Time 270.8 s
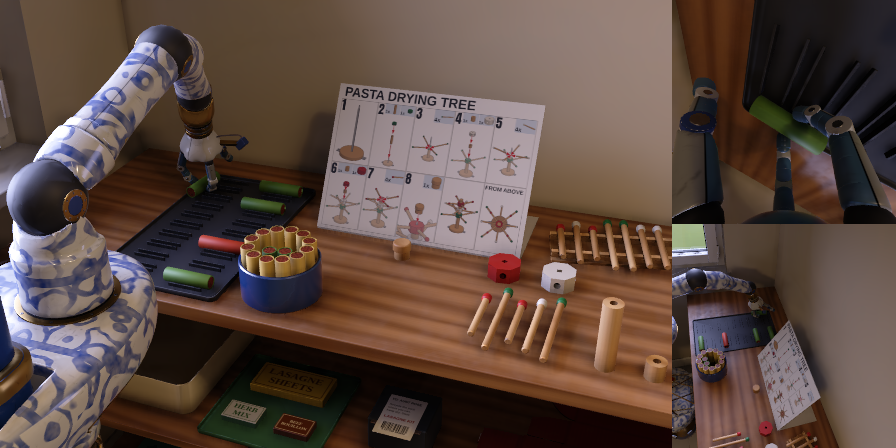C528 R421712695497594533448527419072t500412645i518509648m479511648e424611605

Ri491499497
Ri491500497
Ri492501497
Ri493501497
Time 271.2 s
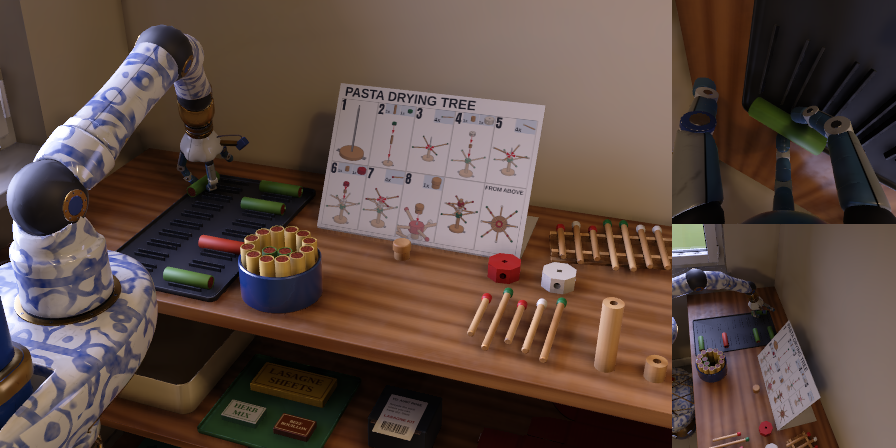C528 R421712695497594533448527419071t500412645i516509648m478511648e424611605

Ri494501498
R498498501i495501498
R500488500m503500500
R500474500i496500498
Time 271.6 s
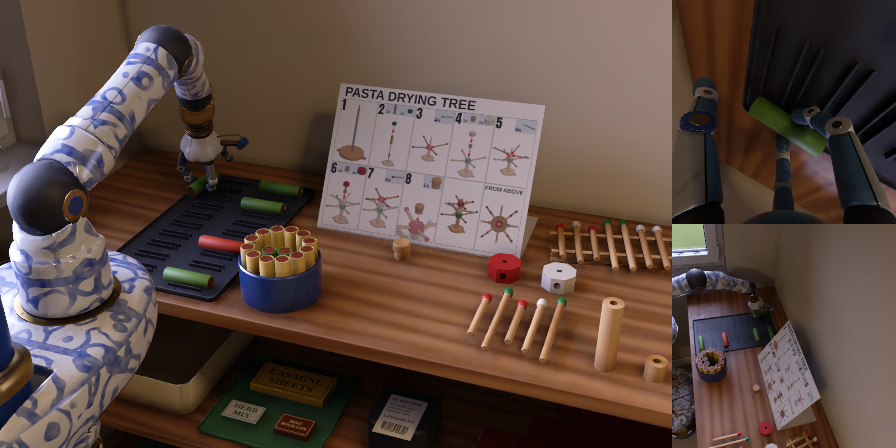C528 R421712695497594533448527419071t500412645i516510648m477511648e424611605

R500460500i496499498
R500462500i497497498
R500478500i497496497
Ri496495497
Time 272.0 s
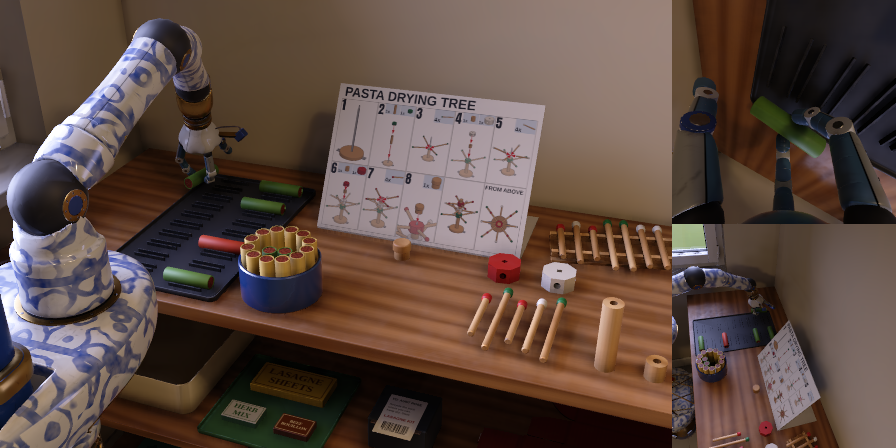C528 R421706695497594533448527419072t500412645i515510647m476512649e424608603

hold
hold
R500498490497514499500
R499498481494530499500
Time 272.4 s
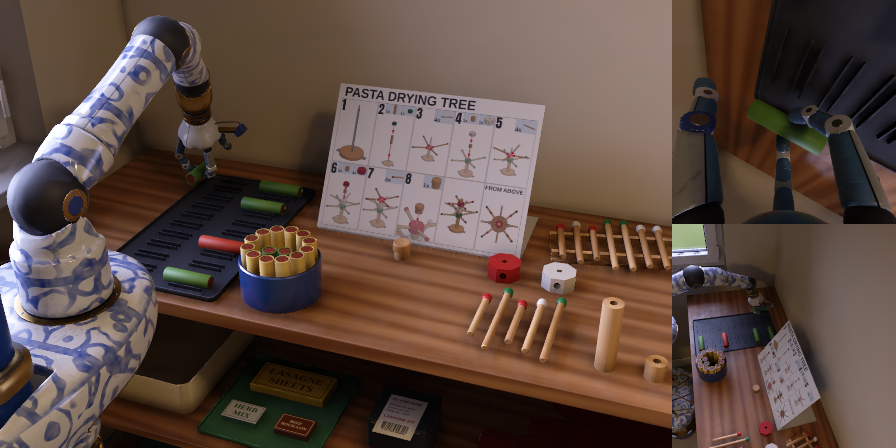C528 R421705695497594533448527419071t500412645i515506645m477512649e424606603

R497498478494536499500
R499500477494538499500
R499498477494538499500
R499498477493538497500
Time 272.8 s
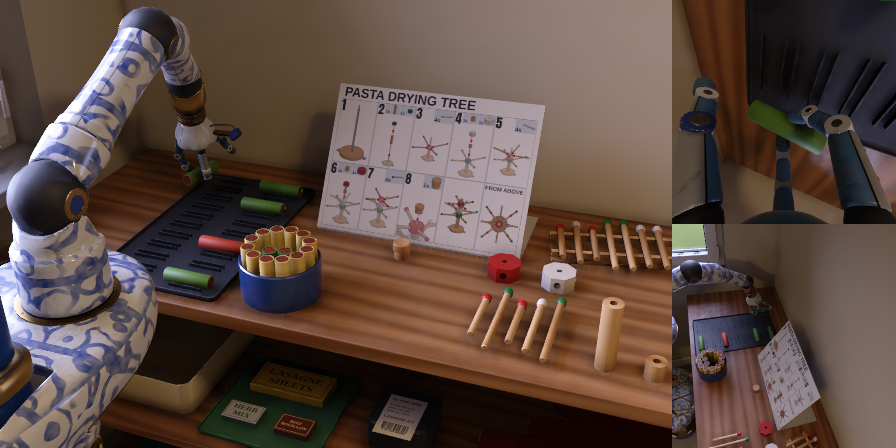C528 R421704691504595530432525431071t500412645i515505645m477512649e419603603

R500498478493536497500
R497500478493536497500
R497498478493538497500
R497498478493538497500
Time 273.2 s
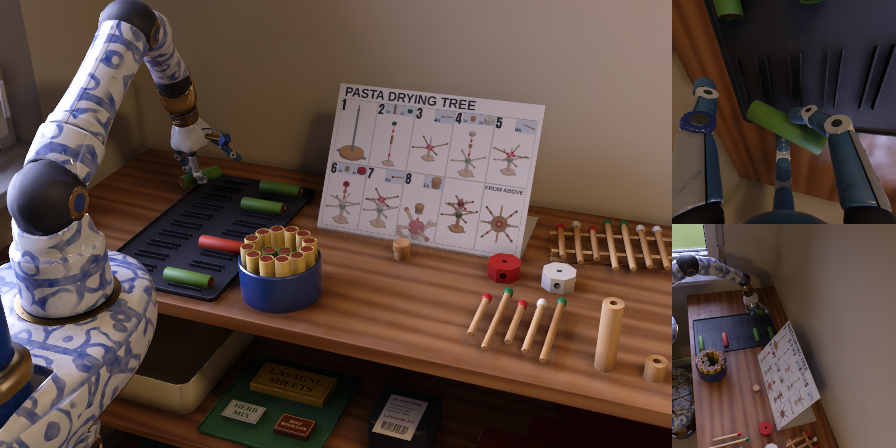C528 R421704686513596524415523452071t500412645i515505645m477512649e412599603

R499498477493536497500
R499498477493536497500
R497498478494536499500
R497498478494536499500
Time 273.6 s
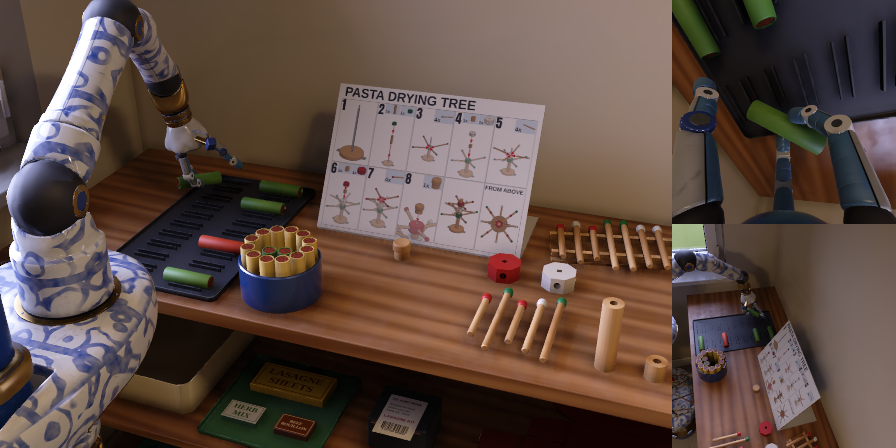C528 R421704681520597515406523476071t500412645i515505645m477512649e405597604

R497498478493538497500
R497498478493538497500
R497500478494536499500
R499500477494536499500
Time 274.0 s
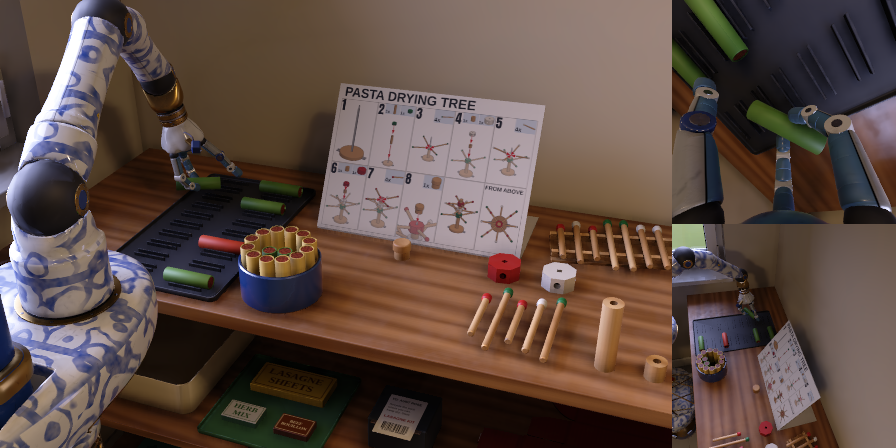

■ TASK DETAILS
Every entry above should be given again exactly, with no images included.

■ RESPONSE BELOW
Time 270.8 s
C528 R421712695497594533448527419072t500412645i518509648m479511648e424611605

Ri491499497
Ri491500497
Ri492501497
Ri493501497
Time 271.2 s
C528 R421712695497594533448527419071t500412645i516509648m478511648e424611605

Ri494501498
R498498501i495501498
R500488500m503500500
R500474500i496500498
Time 271.6 s
C528 R421712695497594533448527419071t500412645i516510648m477511648e424611605

R500460500i496499498
R500462500i497497498
R500478500i497496497
Ri496495497
Time 272.0 s
C528 R421706695497594533448527419072t500412645i515510647m476512649e424608603

hold
hold
R500498490497514499500
R499498481494530499500
Time 272.4 s
C528 R421705695497594533448527419071t500412645i515506645m477512649e424606603

R497498478494536499500
R499500477494538499500
R499498477494538499500
R499498477493538497500
Time 272.8 s
C528 R421704691504595530432525431071t500412645i515505645m477512649e419603603

R500498478493536497500
R497500478493536497500
R497498478493538497500
R497498478493538497500
Time 273.2 s
C528 R421704686513596524415523452071t500412645i515505645m477512649e412599603

R499498477493536497500
R499498477493536497500
R497498478494536499500
R497498478494536499500
Time 273.6 s
C528 R421704681520597515406523476071t500412645i515505645m477512649e405597604

R497498478493538497500
R497498478493538497500
R497500478494536499500
R499500477494536499500
Time 274.0 s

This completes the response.